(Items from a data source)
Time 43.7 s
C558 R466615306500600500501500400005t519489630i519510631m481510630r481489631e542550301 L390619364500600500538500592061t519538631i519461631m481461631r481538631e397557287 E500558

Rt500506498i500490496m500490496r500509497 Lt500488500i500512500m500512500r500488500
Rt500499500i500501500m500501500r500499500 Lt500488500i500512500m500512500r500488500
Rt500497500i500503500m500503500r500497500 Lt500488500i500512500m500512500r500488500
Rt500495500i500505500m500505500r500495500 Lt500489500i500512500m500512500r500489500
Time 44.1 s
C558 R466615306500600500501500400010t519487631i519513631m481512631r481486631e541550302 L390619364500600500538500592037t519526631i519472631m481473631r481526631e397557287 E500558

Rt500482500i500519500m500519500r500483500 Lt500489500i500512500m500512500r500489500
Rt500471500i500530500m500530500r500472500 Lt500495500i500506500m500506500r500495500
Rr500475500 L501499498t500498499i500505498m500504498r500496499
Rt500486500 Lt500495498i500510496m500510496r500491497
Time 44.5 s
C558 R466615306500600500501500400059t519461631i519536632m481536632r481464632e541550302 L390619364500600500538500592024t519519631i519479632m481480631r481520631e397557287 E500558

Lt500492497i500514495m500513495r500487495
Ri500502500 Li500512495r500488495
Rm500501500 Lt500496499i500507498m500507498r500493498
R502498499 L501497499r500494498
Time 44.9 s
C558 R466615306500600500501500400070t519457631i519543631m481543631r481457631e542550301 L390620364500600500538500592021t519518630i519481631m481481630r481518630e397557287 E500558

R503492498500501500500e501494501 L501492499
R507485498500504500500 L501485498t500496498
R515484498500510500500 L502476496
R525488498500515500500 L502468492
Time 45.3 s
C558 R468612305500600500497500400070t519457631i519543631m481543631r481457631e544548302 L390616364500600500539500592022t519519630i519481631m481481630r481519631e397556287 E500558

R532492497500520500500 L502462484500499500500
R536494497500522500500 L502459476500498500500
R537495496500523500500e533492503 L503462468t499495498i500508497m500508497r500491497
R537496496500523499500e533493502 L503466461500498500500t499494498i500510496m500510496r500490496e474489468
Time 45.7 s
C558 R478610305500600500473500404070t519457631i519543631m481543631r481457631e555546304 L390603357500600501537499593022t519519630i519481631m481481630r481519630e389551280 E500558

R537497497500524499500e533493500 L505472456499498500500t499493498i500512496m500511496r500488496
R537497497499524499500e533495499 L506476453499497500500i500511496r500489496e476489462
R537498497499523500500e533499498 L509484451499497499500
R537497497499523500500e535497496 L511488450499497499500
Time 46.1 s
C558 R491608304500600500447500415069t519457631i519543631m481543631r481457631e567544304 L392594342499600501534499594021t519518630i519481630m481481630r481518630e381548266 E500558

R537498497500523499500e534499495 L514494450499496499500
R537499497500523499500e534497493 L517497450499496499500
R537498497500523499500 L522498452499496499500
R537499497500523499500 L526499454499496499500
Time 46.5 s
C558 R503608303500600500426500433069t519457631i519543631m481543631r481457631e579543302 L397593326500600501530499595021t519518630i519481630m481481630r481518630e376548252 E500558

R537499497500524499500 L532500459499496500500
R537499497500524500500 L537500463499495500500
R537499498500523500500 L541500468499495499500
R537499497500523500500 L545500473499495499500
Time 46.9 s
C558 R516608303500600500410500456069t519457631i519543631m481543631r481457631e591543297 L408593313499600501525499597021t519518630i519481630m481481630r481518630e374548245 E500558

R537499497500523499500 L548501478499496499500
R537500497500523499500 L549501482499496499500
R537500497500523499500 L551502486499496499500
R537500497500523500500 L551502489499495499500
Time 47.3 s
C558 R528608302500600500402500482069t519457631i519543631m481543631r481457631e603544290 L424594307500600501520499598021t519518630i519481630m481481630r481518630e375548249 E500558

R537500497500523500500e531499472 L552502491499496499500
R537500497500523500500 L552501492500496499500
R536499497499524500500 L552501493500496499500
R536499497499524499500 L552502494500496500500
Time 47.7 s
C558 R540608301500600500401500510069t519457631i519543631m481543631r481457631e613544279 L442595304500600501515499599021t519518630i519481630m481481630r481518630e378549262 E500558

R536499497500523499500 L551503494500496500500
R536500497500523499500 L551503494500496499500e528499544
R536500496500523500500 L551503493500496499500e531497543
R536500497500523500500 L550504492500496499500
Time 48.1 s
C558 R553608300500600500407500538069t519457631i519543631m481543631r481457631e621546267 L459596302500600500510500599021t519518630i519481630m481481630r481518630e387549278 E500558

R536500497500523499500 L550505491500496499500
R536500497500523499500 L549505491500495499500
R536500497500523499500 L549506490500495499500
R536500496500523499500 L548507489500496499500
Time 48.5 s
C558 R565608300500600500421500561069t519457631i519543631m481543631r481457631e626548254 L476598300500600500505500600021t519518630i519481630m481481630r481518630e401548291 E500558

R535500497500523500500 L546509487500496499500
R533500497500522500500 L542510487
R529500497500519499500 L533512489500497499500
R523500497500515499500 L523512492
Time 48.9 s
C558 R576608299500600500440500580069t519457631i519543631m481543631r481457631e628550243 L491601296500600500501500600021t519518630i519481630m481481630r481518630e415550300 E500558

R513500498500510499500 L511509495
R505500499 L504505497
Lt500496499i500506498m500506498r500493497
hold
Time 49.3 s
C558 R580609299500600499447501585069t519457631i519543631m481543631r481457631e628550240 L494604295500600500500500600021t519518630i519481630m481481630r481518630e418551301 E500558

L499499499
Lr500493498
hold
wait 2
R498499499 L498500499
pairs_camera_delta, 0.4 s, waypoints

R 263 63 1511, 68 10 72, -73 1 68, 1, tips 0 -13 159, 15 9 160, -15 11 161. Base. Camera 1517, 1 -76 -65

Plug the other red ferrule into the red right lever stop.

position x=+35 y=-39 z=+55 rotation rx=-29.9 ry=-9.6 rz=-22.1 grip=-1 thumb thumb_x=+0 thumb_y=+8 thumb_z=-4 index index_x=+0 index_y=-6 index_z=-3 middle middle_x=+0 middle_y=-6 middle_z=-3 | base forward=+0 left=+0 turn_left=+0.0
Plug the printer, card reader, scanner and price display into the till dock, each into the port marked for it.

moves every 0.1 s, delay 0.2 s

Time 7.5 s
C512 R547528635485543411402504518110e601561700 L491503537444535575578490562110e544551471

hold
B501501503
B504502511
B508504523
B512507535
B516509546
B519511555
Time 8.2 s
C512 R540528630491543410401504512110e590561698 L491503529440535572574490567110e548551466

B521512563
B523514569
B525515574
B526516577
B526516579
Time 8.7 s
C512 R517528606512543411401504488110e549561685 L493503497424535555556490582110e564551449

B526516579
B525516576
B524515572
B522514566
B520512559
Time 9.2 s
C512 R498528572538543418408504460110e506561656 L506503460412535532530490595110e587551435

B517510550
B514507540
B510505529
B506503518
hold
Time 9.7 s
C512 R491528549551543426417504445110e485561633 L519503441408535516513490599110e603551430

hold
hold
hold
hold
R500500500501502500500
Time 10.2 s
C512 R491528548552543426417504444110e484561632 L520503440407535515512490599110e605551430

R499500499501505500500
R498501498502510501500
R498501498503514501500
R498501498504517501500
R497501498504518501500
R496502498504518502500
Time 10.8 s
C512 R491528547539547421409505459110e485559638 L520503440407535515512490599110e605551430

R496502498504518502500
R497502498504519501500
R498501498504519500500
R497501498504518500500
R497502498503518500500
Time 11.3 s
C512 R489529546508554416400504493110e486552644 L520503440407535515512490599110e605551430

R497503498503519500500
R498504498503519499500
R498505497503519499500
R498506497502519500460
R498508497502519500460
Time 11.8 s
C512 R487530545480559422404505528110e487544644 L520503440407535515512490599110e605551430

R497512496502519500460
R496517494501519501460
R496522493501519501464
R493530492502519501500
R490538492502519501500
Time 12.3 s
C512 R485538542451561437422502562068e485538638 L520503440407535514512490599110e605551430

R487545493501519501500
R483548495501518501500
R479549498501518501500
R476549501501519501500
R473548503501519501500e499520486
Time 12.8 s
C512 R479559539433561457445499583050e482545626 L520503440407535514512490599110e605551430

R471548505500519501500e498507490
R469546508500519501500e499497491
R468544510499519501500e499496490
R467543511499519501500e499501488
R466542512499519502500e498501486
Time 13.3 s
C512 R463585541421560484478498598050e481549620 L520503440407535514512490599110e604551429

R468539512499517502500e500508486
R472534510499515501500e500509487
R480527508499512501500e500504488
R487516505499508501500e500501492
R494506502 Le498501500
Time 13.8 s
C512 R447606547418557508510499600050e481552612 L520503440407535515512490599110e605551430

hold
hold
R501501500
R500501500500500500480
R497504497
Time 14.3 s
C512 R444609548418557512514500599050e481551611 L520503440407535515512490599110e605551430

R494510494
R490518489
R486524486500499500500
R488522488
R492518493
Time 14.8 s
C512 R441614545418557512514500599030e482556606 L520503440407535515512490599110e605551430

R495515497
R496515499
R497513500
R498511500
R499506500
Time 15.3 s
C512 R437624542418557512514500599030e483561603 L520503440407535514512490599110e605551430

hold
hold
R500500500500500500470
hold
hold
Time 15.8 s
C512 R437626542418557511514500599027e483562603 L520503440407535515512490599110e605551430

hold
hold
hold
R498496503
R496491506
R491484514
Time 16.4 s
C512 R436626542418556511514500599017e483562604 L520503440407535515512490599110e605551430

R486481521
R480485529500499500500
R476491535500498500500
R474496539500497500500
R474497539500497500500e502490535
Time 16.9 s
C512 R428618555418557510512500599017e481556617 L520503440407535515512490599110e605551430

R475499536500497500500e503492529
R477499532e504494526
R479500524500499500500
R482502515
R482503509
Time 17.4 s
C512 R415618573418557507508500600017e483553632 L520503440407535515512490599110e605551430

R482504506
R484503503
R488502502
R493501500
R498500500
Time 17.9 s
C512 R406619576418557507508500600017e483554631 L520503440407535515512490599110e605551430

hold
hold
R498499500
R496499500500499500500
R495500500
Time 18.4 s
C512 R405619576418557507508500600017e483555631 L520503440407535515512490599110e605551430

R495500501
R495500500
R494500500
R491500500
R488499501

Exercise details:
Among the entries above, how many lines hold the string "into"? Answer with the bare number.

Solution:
2